Drug shortages

The recent study by Kluckow and his colleagues points out another serious issue in neonatology: drug shortages. In recent times we have had poor or no supplies of dramatically important drugs, including for example indomethacin, phenobarbitone and more recently caffeine. We also had a shortage of betamethasone, another life-saving drug, given to mothers threatening preterm labour.

These are drugs that save lives, (and brain cells) and we should not tolerate a situation where cheap generic drugs are difficult or impossible to source for our patients. This occurs largely because they are cheap and generic, so there are very limited profits to be made. When statins are potentially given to a billion people and Lipitor alone has made 120 billion dollars in sales, how can we convince a company to continue to make a drug which is administered to a very small population of very small people, who consequently don’t pay very much for the tiny quantities that they use?

I think the answer is a government drug production agency, who can control and manufacture the drugs that we need, according to proven benefit, rather than profit margins. I can’t see another way to assure the continued availability of essential drugs, unless we as a collective decide to make it a priority.

About Keith Barrington

I am a neonatologist and clinical researcher at Sainte Justine University Health Center in Montréal
This entry was posted in Neonatal Research and tagged , . Bookmark the permalink.

3 Responses to Drug shortages

  1. Phil Zweig says:

    To understand the root cause of the generic drug shortages, see our 9/3/13 New York Times op-ed, “How a Cabal Keeps Generics Scarce”: http://www.nytimes.com/2013/09/03/opinion/how-a-cabal-keeps-generics-scarce.html. Then sign, post and circulate our Change.org petition: http://chn.ge/1cH8ZPT.

    Congress created this travesty, and it’s up to Congress (and/or federal and state antitrust authorities) to fix it.
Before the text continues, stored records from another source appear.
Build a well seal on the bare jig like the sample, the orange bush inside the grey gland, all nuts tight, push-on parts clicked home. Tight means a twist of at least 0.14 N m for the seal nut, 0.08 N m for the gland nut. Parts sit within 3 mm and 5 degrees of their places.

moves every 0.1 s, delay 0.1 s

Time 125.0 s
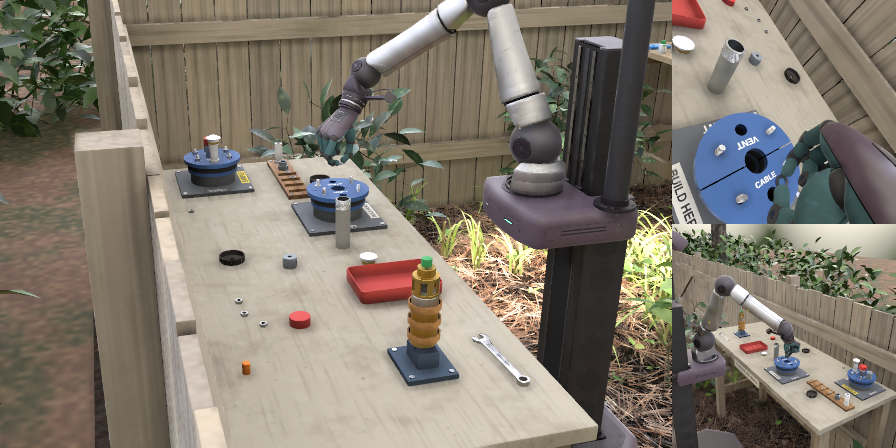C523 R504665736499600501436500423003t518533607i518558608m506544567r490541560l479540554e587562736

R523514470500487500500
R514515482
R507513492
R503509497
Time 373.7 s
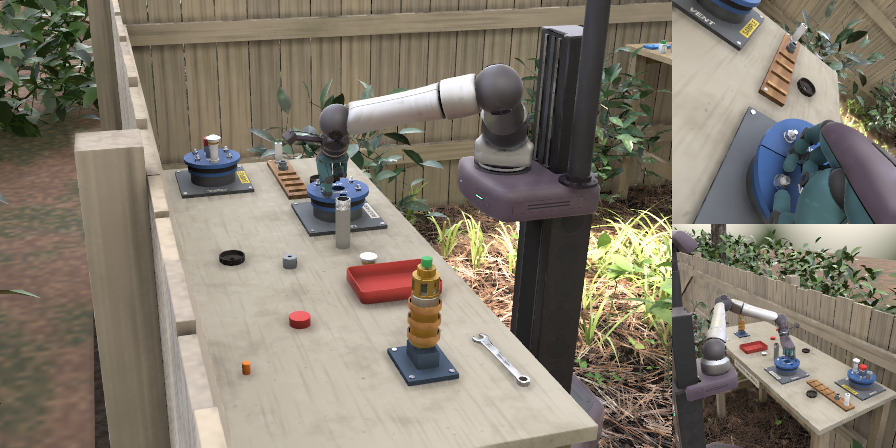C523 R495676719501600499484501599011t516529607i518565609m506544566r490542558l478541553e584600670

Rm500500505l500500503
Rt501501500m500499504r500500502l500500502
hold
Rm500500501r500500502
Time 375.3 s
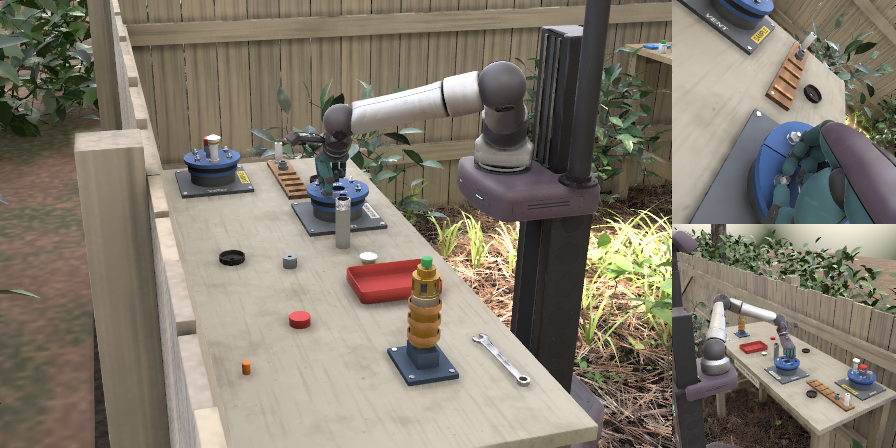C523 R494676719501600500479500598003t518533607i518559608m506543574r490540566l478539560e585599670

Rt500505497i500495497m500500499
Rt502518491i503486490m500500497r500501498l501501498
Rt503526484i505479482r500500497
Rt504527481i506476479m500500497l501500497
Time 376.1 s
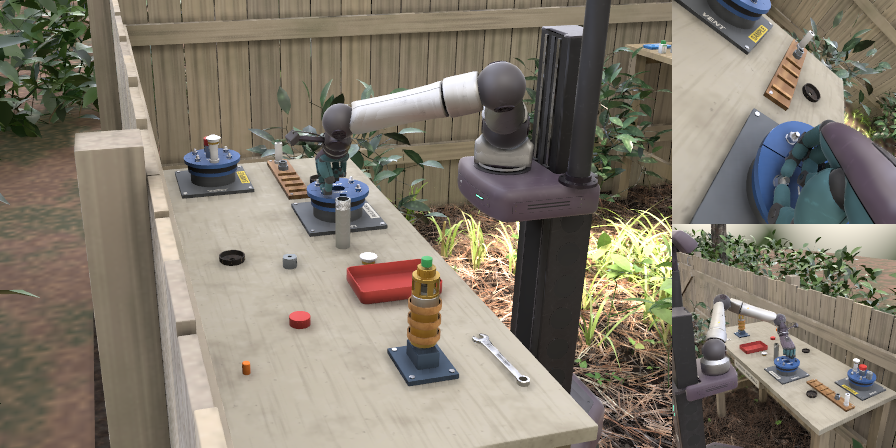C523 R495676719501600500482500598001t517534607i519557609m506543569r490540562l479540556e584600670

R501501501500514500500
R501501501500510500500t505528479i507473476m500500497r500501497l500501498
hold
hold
Getting the government into the business of manufacturing generic drugs is definitely NOT the answer.
    Phil Zweig MBA
    Executive Director
    PhysiciansAgainstDrugShortages (PADS)

    • I am not sure that your analysis is correct. Drug shortages have been occurring around the world, not just in the USA, so to blame Congress seems unlikely to be be right. The idea that the free-market is the answer seems to me to be a very US style answer, it was deregulation of the banks and the return to the free-market that led to the collapse of the world economy, only those countries who had maintained strong, restrictive bank regulations avoided any bank failures (like Canada) similarly regulating drug manufacturing for the public good is something that we as a society could easily do. We can, and should nationalize some drug manufacturers, and ensure a supply of essential drugs. We cannot rely on the profit seeking behavior of manufacturers to provide us with what we need for the most vulnerable of our patients.

      • Phil Zweig says:

        You clearly do not understand how the U. S. hospital supply chain works—or more precisely, doesn’t work, and how the shortages in the U. S. have created shortages of generics in Canada and elsewhere around the world. Unfortunately, I don’t have time to educate you. Read the NYT op-ed, then visit http://www.physiciansagainstdrugshortages.com, which will redirect you temporarily to http://www.puncturemovie.com. As for banking, my work as a banking reporter in the early 1980s gave rise to the “Too Big to Fail” doctrine, so I’m well acquainted with the ongoing failure of U. S. regulation in that industry as well.